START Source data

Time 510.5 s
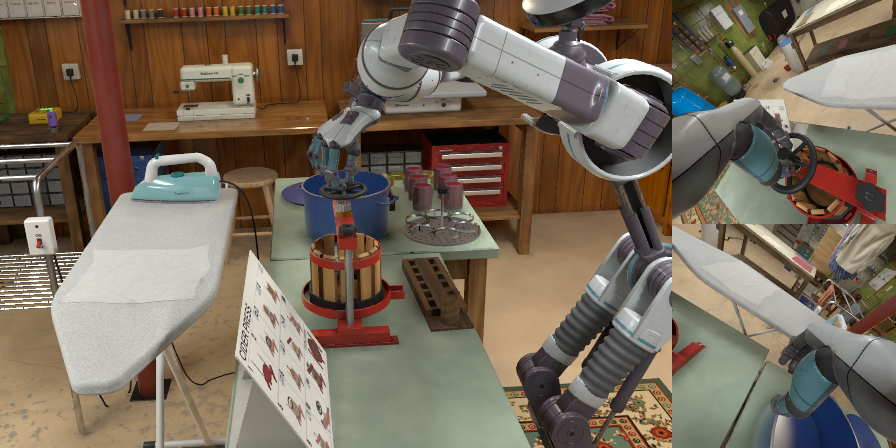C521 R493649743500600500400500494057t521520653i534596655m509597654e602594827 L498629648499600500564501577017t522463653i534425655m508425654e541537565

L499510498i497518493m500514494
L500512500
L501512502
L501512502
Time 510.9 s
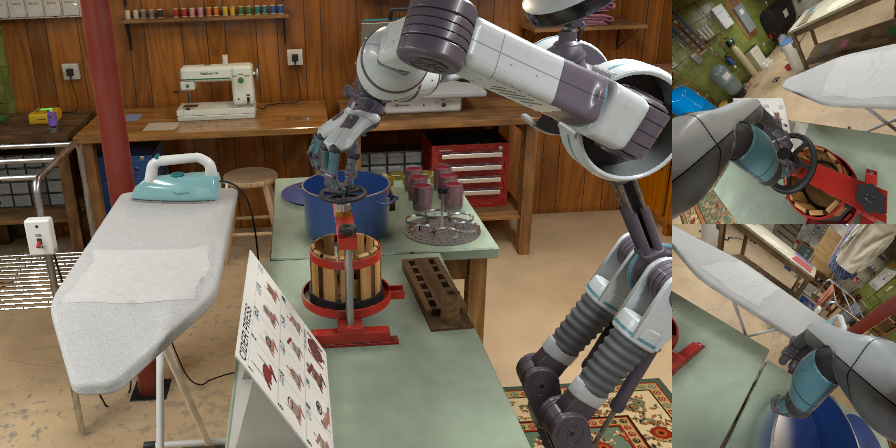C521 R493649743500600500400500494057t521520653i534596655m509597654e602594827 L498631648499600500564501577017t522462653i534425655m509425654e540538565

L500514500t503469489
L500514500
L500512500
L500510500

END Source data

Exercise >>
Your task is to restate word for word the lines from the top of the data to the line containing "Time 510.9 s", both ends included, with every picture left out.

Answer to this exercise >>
Time 510.5 s
C521 R493649743500600500400500494057t521520653i534596655m509597654e602594827 L498629648499600500564501577017t522463653i534425655m508425654e541537565

L499510498i497518493m500514494
L500512500
L501512502
L501512502
Time 510.9 s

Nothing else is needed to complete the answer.